Assis sur un banc devant sa maison face au Nil, Hussein Hafez, un retraité de la fonction publique, est du même avis. "Nous ne connaissons pas l'autre candidat, et lui-même (Mostafa Moussa) a dit qu'il voterait pour Sissi", souligne-t-il.
Indépendamment de la situation sécuritaire dans le sud, d'autres comme Adib Halim Beksamos, un mécanicien de 72 ans, évoquent leurs difficultés économiques.
"Les paysans perdent de l'argent car tout est devenu cher... l'électricité est devenue chère, de même que les pesticides", explique M. Beksamos.
En vue de l'obtention d'un prêt de la part du Fonds monétaire international de 12 milliards de dollars sur trois ans, le gouvernement de M. Sissi a décidé de laisser flotter la livre égyptienne, entraînant une forte inflation.
Selon lui, la récolte d'un feddan (0,42 hectare) de laitue se vendait, avant la dévaluation de la devise égyptienne en novembre 2016, 10.000 livres (environ 1.000 euros à l'époque) et se vend désormais 3.000 livres (environ 150 euros).

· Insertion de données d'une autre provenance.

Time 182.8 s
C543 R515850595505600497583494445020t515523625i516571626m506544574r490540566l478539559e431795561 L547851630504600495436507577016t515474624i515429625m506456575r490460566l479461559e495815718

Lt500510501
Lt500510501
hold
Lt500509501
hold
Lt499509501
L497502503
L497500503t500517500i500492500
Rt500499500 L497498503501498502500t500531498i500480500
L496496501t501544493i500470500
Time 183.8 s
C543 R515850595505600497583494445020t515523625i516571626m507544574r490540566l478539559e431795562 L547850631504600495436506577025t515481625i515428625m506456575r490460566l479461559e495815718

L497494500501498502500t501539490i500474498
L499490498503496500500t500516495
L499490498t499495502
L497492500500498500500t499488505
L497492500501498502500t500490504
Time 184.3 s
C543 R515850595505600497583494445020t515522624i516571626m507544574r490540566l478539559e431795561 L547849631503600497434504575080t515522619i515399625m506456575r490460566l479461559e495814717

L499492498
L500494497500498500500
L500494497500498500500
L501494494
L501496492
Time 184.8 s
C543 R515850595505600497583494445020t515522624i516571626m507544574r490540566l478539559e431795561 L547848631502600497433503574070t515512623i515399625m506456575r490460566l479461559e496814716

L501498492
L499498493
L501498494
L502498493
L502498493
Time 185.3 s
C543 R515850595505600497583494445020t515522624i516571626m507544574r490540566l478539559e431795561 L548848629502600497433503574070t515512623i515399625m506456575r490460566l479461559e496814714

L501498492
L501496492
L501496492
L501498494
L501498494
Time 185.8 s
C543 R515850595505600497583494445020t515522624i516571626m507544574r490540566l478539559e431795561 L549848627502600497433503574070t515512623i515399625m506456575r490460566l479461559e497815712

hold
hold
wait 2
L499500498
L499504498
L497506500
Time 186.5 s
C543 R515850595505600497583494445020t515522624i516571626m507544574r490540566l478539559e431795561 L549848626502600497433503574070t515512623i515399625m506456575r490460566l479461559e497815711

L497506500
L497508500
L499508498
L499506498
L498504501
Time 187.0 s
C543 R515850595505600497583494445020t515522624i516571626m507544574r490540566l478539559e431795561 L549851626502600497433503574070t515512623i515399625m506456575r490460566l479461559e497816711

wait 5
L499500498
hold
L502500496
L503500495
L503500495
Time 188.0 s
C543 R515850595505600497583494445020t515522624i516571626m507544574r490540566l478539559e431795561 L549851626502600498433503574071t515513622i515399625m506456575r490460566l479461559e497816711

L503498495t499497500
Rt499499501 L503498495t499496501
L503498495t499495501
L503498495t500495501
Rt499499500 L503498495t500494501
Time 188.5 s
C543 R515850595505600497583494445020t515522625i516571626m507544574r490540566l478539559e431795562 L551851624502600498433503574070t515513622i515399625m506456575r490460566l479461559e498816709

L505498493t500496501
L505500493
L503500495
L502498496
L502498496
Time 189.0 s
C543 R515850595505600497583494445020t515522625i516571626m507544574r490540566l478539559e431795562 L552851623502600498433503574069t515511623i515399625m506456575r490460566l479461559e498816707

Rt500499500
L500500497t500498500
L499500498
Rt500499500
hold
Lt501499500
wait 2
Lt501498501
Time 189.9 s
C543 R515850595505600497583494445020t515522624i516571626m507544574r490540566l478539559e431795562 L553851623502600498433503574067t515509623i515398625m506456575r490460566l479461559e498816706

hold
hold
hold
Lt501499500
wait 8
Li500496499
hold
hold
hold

"M. Sissi est un homme bon et tout ce qu'il a fait était bon, mais la hausse des prix est terrible et je me demande s'il peut rendre (les prix) plus abordables, car les travailleurs n'ont pas assez pour vivre", déplore le septuagénaire dans sa galabeya grise de travail.
Outre la dévaluation, les autorités ont mis en place une taxe sur la valeur ajoutée, réduit les subventions d'Etat sur le gaz et l'essence, et augmenté les prix de l'électricité.
Environ 28% des 96,6 millions d'Egyptiens vivent sous le seuil de pauvreté, et le taux de pauvreté dépasse 50% dans certaines régions du sud, selon des chiffres officiels.
'Pourquoi voterais-je?'
A 70 km au nord d'Abou Choucha, à Sohag, capitale de la province du même nom, les affiches de soutien au président Sissi sont moins nombreuses qu'au Caire. Quant à celles de son adversaire, elles sont inexistantes.
>> Lire aussi : Ces Egyptiens du Printemps arabe qui n'iront pas voter
Dans cette grosse bourgade de plusieurs centaines de milliers d'habitants, nombreux sont ceux qui mettront un bulletin Sissi dans l'urne lundi.
Maher Bechai, 66 ans, vendeur de matériel cycliste, affirme qu'il votera pour lui "pour un, deux, trois ou quatre mandats, car il veut construire notre pays".
D'autres sont un peu moins enthousiastes.
"J'espérais juste pouvoir choisir entre plusieurs candidats", explique un employé de pharmacie qui a préféré garder l'anonymat pour des raisons de sécurité.
Othman, 21 ans, qui travaille dans une usine de briques, ne montre pas un grand intérêt pour l'élection. "J'ai mon travail, je soutiens (financièrement) mes frères et soeurs, ma femme... Je ne sais pas comment le pays est dirigé, donc pourquoi voterais-je et que vaudrait mon opinion?"